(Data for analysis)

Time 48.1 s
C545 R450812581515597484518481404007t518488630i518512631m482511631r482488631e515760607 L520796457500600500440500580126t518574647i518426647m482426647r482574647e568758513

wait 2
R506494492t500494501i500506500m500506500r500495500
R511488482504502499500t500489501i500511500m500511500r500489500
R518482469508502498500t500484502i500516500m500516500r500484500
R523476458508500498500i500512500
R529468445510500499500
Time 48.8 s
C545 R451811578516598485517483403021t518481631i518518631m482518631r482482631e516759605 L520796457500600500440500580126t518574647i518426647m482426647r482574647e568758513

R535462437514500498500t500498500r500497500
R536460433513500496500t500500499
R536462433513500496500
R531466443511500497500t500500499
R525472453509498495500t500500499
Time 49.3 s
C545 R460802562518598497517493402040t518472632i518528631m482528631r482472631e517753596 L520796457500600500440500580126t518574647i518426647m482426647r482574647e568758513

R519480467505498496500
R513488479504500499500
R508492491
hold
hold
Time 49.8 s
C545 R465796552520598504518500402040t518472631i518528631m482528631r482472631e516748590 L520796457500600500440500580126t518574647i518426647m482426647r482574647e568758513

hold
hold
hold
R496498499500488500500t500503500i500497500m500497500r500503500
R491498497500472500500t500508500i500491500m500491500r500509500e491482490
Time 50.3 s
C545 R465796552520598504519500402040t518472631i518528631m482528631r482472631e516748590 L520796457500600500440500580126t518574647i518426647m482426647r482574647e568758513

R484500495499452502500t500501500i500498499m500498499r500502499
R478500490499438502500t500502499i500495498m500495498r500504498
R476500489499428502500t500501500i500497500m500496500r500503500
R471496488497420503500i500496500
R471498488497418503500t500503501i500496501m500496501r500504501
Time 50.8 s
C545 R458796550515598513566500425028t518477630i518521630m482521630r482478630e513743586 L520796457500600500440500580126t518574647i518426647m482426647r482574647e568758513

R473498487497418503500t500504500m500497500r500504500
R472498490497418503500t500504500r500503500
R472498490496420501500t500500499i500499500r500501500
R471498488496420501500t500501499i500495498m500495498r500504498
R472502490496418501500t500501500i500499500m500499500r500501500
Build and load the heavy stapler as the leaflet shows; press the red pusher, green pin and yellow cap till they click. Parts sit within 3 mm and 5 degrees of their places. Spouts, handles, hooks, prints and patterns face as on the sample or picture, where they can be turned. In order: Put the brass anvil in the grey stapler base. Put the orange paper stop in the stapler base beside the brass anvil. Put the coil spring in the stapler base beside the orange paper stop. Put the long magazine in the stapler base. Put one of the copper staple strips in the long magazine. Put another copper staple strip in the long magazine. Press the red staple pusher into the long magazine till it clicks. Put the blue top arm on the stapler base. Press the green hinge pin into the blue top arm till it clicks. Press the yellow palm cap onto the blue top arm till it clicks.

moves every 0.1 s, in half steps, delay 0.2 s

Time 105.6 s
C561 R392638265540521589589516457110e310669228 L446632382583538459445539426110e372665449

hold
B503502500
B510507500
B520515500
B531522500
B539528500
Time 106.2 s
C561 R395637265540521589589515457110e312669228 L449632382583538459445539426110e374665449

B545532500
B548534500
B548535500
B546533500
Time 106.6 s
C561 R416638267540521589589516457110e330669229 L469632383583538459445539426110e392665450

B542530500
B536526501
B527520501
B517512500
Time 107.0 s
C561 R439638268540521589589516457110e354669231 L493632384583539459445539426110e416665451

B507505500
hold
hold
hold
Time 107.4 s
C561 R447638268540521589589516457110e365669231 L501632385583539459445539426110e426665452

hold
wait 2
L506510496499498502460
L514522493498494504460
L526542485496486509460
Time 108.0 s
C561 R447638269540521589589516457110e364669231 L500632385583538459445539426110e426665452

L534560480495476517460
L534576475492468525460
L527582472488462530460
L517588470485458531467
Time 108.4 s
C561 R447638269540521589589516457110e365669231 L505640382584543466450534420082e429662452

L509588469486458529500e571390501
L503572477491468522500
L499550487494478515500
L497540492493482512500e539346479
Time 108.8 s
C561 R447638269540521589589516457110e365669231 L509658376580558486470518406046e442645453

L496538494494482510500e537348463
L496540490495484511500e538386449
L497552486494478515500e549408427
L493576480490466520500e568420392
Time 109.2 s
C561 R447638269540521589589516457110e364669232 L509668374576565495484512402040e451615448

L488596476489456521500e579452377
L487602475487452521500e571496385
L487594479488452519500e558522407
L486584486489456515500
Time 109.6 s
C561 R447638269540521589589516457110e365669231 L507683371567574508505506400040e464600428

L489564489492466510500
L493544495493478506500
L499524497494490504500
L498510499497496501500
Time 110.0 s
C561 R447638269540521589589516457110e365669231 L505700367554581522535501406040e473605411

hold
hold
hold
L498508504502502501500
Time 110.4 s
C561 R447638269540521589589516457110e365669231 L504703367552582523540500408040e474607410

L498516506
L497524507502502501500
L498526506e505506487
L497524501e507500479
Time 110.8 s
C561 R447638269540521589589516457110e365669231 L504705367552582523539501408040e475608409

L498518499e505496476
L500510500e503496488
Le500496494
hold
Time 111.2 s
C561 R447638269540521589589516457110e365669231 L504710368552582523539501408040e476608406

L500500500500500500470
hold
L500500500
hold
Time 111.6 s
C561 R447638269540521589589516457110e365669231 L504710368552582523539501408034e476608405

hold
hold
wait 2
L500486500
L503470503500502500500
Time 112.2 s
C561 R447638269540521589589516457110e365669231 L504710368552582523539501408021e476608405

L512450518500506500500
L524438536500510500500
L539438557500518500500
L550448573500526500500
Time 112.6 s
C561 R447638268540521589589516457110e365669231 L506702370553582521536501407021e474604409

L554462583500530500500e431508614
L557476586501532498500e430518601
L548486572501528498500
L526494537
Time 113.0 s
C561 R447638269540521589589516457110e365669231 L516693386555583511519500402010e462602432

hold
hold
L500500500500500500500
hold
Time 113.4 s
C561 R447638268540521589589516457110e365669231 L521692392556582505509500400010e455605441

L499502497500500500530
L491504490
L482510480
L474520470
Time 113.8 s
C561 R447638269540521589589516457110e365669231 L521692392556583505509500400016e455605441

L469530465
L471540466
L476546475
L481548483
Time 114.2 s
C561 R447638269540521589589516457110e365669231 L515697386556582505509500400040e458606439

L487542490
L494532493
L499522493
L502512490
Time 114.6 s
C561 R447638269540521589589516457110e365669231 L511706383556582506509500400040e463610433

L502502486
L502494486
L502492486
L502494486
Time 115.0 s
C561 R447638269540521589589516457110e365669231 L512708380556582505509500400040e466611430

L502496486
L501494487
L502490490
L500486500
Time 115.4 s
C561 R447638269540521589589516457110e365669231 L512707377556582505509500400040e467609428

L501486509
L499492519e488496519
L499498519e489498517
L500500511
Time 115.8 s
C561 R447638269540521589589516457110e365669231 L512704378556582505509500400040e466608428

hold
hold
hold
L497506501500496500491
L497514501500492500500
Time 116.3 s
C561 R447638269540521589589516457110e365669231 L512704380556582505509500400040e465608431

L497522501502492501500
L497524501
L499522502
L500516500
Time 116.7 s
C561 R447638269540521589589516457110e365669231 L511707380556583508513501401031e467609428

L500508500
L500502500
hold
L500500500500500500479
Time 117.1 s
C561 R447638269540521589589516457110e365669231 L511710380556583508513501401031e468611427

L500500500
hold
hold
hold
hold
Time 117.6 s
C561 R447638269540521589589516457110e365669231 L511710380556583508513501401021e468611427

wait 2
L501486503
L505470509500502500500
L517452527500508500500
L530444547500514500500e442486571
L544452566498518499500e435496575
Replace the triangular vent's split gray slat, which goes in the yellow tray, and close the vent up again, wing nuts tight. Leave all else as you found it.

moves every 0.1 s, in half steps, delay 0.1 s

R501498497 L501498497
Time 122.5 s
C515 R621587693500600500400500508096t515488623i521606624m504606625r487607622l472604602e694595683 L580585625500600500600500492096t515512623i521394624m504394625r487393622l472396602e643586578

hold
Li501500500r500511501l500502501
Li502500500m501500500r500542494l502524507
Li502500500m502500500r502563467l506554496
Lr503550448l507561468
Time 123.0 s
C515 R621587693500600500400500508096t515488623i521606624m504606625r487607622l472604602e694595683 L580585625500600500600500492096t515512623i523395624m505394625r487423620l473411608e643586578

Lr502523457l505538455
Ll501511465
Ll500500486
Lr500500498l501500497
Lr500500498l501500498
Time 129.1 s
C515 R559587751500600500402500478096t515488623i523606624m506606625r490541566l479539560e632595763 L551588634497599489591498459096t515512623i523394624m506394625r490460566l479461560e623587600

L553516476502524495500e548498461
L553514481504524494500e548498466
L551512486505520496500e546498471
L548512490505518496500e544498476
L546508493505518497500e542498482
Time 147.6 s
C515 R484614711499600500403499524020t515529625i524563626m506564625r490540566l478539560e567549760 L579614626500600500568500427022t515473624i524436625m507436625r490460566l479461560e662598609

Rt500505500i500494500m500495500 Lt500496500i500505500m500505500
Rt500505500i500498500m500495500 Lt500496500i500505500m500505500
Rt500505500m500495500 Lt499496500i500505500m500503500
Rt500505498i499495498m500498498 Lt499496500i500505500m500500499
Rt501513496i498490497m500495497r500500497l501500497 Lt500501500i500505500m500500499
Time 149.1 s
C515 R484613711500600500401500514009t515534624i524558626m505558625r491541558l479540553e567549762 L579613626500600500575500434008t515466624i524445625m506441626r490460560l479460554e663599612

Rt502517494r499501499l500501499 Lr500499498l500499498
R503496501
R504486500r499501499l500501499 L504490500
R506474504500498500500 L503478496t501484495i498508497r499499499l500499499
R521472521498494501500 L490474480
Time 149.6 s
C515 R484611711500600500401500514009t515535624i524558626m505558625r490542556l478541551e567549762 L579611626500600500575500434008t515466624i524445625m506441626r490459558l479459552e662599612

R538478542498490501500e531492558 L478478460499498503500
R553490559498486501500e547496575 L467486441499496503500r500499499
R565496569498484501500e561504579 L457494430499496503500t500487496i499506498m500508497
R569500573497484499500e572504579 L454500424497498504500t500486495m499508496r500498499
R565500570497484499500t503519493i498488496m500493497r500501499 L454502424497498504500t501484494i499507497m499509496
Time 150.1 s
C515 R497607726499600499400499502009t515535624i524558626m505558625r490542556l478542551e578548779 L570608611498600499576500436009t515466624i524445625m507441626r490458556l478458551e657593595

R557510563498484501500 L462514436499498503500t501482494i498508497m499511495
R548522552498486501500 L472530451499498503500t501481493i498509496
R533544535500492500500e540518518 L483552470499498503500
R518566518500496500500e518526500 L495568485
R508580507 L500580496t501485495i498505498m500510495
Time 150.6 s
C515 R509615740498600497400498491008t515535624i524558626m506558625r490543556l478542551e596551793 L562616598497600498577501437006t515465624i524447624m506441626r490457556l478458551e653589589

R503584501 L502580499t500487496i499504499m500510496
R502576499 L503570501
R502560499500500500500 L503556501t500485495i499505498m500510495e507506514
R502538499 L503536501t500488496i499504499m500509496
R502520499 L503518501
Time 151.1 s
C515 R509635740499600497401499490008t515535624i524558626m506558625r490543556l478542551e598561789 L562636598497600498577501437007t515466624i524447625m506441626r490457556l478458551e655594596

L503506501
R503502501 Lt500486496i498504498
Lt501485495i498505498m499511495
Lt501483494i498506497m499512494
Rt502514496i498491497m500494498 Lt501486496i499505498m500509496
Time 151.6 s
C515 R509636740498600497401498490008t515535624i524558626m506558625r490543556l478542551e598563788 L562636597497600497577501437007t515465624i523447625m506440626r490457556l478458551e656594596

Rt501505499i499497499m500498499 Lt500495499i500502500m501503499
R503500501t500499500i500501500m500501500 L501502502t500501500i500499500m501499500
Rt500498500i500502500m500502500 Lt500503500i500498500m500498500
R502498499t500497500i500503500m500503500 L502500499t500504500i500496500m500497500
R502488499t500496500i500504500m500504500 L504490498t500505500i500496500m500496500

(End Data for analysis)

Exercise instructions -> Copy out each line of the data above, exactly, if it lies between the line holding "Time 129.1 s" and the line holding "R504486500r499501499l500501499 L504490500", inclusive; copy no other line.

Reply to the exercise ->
Time 129.1 s
C515 R559587751500600500402500478096t515488623i523606624m506606625r490541566l479539560e632595763 L551588634497599489591498459096t515512623i523394624m506394625r490460566l479461560e623587600

L553516476502524495500e548498461
L553514481504524494500e548498466
L551512486505520496500e546498471
L548512490505518496500e544498476
L546508493505518497500e542498482
Time 147.6 s
C515 R484614711499600500403499524020t515529625i524563626m506564625r490540566l478539560e567549760 L579614626500600500568500427022t515473624i524436625m507436625r490460566l479461560e662598609

Rt500505500i500494500m500495500 Lt500496500i500505500m500505500
Rt500505500i500498500m500495500 Lt500496500i500505500m500505500
Rt500505500m500495500 Lt499496500i500505500m500503500
Rt500505498i499495498m500498498 Lt499496500i500505500m500500499
Rt501513496i498490497m500495497r500500497l501500497 Lt500501500i500505500m500500499
Time 149.1 s
C515 R484613711500600500401500514009t515534624i524558626m505558625r491541558l479540553e567549762 L579613626500600500575500434008t515466624i524445625m506441626r490460560l479460554e663599612

Rt502517494r499501499l500501499 Lr500499498l500499498
R503496501
R504486500r499501499l500501499 L504490500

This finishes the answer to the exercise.